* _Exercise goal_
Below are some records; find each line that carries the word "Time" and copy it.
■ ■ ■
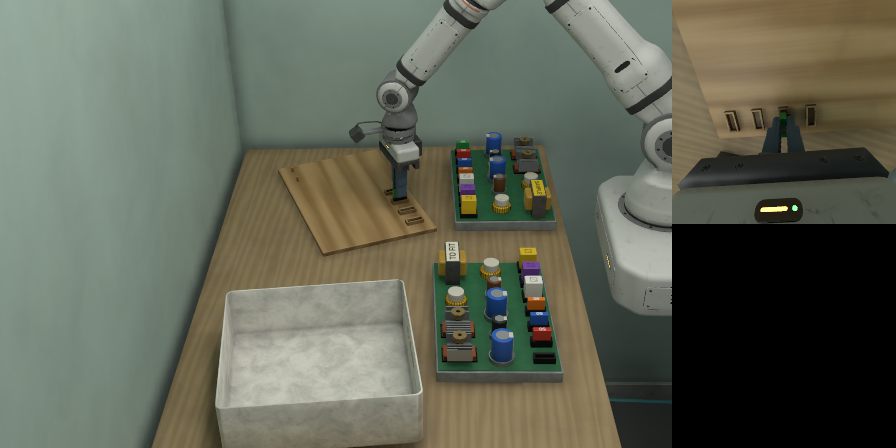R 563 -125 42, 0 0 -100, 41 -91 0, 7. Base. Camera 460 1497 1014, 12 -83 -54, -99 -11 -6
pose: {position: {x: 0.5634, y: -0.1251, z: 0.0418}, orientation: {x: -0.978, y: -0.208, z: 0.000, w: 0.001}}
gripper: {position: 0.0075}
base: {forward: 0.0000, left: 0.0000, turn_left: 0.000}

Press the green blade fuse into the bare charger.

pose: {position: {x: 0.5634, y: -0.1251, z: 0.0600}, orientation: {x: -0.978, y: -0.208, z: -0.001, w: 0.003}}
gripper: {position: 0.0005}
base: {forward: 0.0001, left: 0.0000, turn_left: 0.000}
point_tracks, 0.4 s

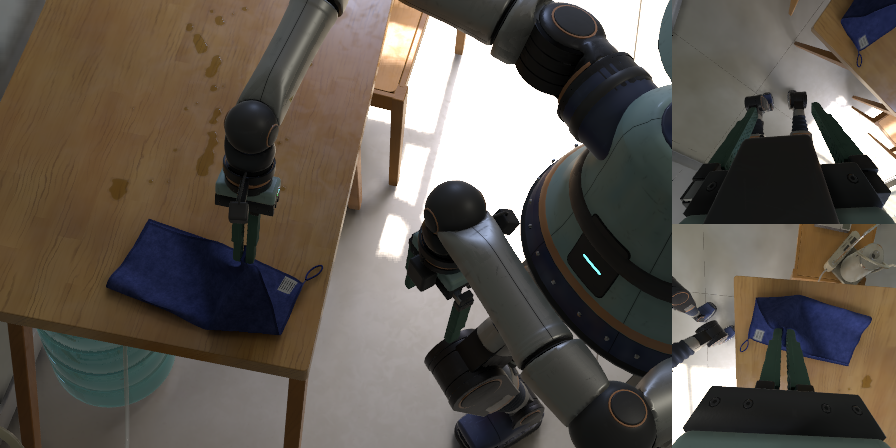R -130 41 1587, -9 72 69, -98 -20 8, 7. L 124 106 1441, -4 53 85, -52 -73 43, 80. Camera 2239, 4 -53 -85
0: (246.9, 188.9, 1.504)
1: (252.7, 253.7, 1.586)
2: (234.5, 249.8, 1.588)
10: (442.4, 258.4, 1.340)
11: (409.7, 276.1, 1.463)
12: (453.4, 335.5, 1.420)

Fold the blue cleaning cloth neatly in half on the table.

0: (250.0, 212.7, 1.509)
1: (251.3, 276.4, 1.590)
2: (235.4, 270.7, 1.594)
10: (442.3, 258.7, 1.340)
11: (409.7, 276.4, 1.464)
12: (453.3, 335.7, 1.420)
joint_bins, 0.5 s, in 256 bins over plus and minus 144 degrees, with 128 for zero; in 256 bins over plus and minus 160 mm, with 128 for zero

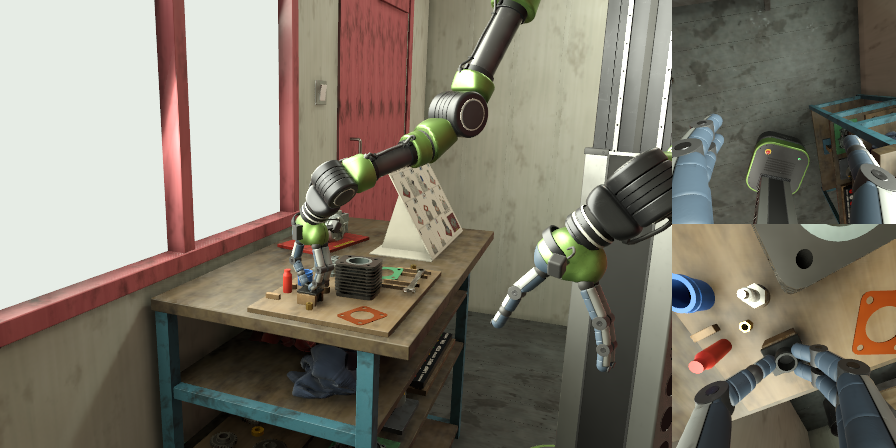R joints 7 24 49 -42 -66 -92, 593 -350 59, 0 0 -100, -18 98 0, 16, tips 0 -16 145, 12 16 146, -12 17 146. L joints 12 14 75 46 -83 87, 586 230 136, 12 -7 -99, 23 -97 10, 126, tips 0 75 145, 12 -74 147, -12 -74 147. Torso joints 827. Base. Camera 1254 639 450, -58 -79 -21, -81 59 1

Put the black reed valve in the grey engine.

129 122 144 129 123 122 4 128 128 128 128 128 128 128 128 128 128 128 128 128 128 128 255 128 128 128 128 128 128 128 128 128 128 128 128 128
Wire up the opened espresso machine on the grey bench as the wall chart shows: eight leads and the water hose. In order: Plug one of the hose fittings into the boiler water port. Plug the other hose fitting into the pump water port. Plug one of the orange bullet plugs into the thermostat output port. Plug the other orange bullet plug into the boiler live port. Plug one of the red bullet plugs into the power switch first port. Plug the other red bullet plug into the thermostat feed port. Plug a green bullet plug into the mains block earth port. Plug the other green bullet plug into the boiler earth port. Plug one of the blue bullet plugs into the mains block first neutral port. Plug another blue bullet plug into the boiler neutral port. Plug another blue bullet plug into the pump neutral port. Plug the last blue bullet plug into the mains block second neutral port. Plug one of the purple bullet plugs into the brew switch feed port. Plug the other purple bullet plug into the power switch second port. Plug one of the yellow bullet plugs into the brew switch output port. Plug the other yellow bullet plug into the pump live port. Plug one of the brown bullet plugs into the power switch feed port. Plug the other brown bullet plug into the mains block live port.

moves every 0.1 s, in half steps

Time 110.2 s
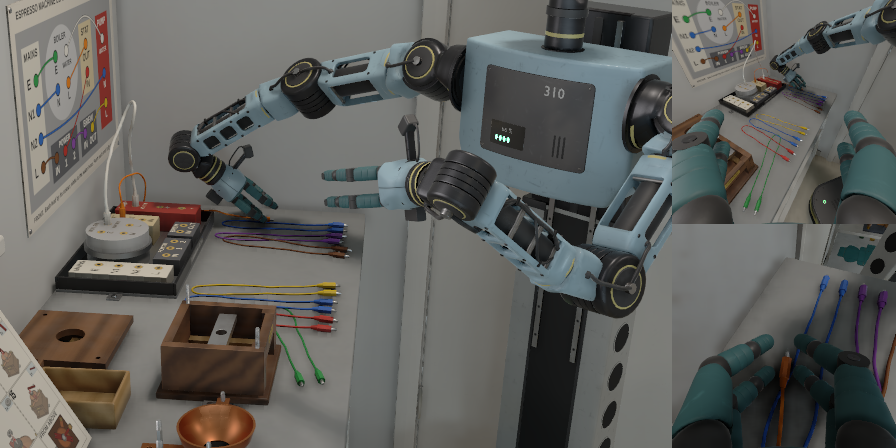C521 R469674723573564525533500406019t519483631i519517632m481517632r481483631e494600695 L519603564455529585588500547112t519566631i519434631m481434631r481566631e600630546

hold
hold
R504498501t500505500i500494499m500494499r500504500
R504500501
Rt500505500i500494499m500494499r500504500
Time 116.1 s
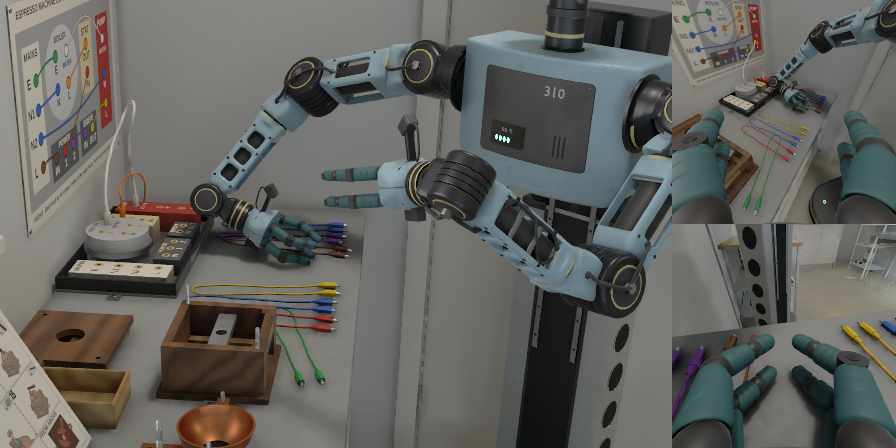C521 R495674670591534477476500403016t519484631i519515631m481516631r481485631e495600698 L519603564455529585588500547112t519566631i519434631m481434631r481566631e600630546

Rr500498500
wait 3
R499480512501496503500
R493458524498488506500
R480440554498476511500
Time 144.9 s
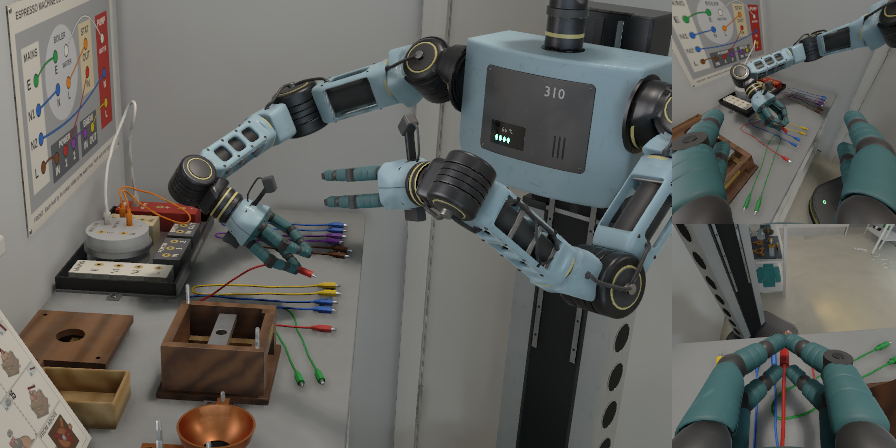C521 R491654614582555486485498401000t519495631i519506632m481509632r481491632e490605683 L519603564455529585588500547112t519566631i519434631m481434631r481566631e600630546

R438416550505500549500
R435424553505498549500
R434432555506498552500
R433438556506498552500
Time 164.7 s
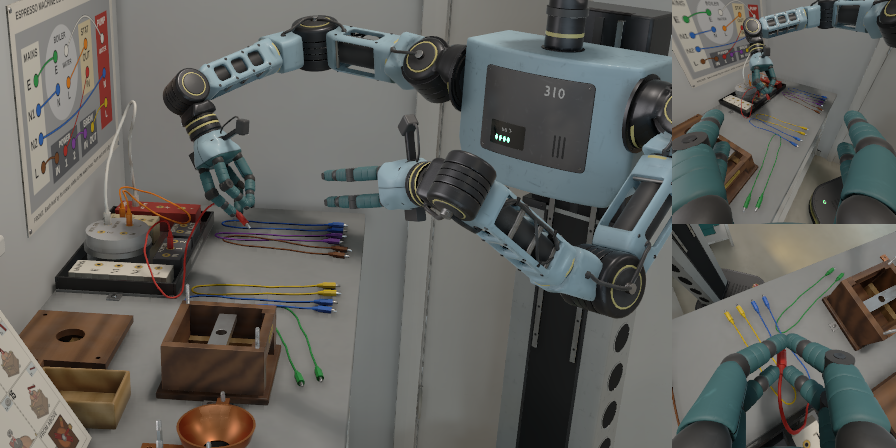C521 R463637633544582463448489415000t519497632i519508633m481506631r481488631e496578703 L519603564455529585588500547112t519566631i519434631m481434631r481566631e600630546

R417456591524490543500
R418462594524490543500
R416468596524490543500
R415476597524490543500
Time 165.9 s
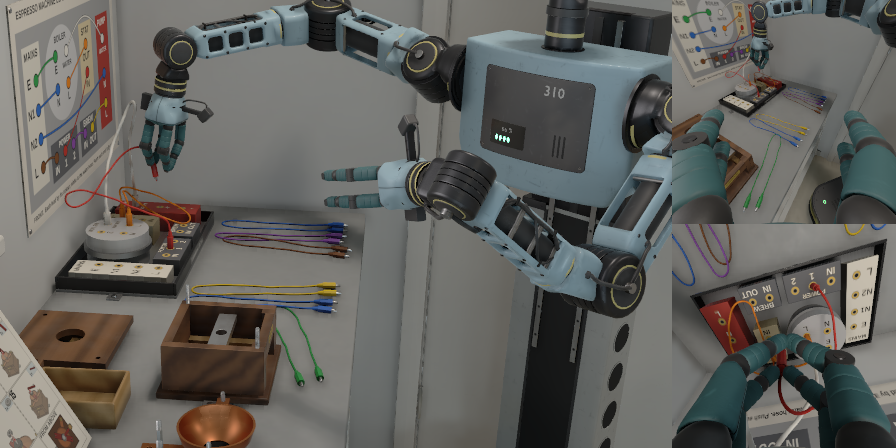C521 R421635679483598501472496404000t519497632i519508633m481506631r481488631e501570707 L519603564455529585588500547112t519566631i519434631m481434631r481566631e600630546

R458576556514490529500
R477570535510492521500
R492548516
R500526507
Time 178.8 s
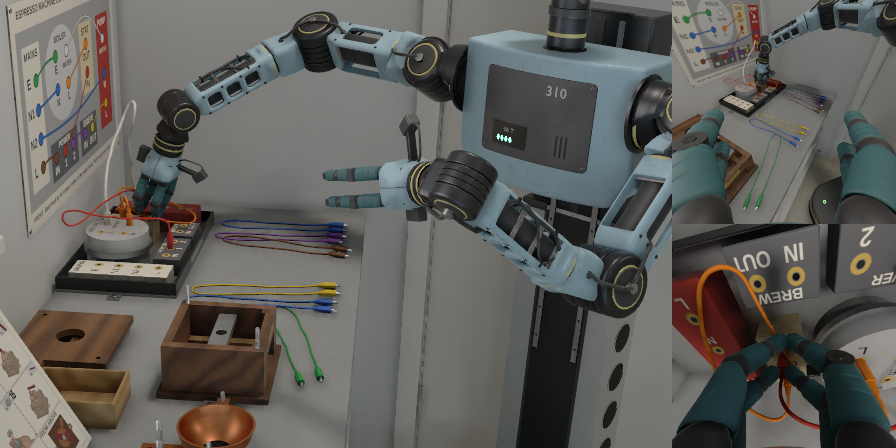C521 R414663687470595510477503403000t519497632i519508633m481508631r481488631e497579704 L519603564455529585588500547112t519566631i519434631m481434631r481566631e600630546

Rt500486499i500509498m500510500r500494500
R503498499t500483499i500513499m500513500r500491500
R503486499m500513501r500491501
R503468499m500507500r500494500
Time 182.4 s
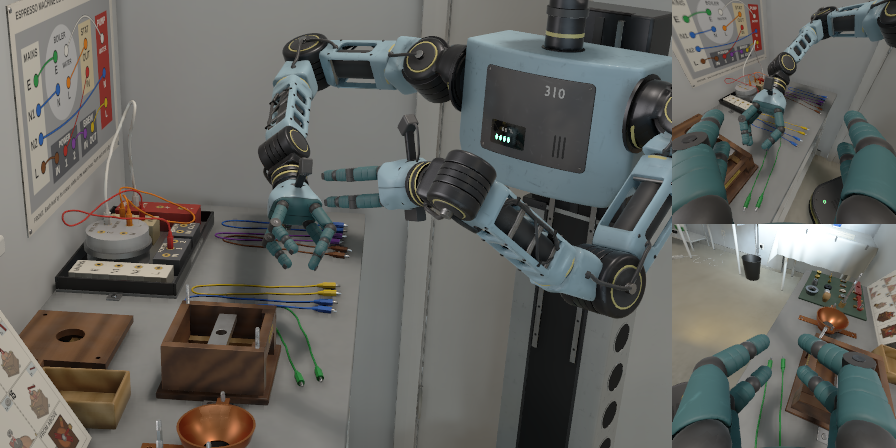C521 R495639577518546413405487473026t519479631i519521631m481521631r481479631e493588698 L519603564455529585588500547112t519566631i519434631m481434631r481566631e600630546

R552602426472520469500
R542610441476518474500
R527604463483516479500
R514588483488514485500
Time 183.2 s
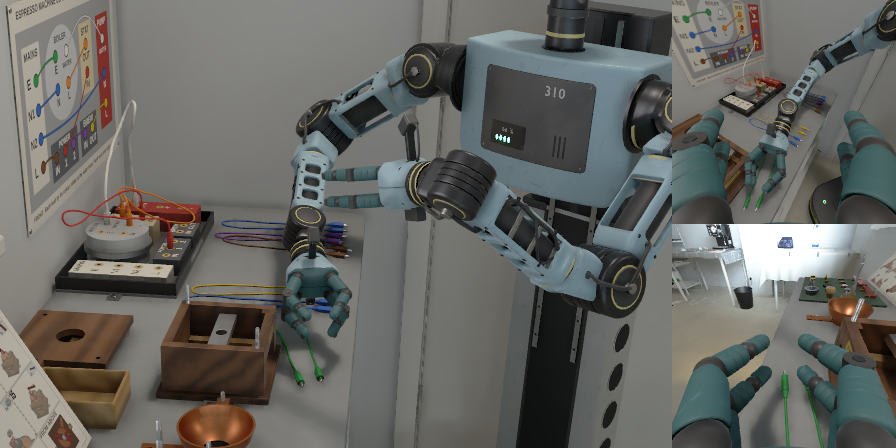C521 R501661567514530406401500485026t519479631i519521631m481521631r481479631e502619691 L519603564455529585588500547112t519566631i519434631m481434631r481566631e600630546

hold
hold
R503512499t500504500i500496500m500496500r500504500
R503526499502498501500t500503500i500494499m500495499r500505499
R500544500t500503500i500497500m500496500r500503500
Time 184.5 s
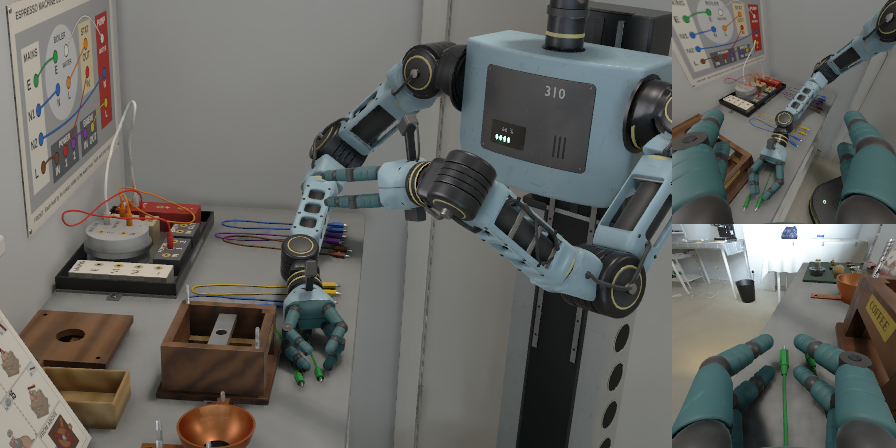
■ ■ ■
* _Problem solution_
Time 110.2 s
Time 116.1 s
Time 144.9 s
Time 164.7 s
Time 165.9 s
Time 178.8 s
Time 182.4 s
Time 183.2 s
Time 184.5 s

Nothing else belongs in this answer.